Nexavar approved for treatment of liver cancer in New Zealand

Auckland, March 17, 2009 – The cancer therapy Nexavar® (sorafenib), initially registered in New Zealand last year for treating advanced kidney cancer, has been approved by Medsafe for treating patients with liver cancer (hepatocellular carcinoma).

Developed by Bayer Schering Pharma and Onyx Pharmaceuticals, Nexavar is a new class of treatment that belongs to a group known as multikinase inhibitors or targeted therapies. It works by slowing tumour growth and reducing the blood supply of the tumour, helping to keep cancer cells from spreading and growing.

Associate Professor Edward Gane, a liver cancer specialist, said the registration of Nexavar for treating liver cancer was a step forward.

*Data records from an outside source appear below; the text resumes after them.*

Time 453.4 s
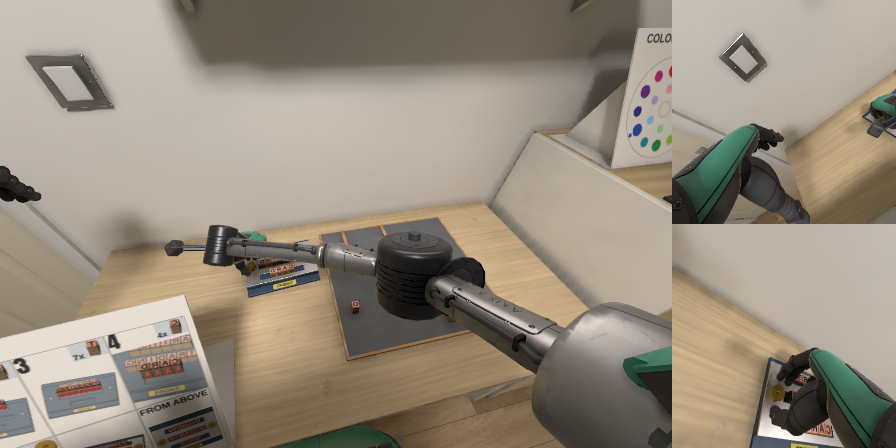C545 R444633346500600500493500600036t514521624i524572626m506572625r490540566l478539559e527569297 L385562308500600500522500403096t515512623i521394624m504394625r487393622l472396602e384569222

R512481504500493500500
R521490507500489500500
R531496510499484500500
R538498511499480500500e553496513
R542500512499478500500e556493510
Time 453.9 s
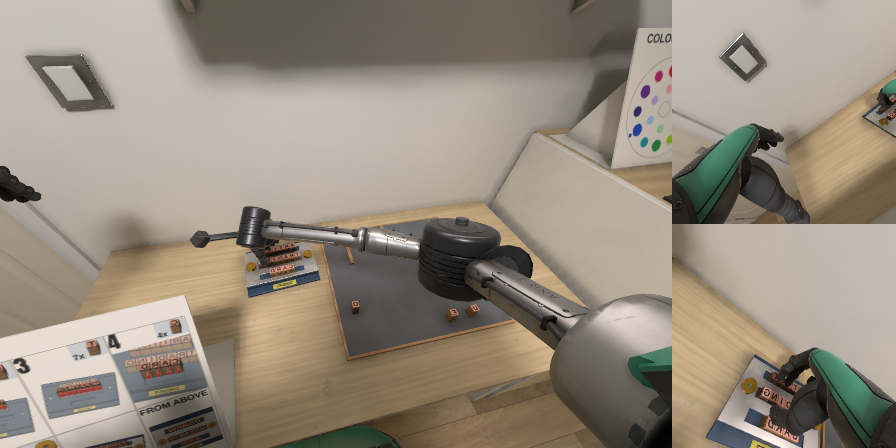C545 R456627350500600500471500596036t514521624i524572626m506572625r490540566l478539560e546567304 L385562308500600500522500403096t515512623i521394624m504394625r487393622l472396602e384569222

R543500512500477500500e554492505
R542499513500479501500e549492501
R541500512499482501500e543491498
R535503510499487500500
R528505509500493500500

“An estimated 150 New Zealanders die annually from liver cancer and this number is expected to double over the next 20 years because of the growing health burden from hepatitis C and hepatitis B, which are the most common causes of liver cancer. An estimated 90,000 New Zealanders have hepatitis B and another 50,000 have hepatitis C.

“Of the 770 cases of liver cancer seen in my Auckland clinic over the last eight years, 24% were Maori and 23% were Pacific Islanders. In most patients, the cancer was diagnosed late when no therapeutic options were available. Less than 20% of newly diagnosed cases of liver cancer were suitable for curative surgery and the average survival was less than three months,” he said.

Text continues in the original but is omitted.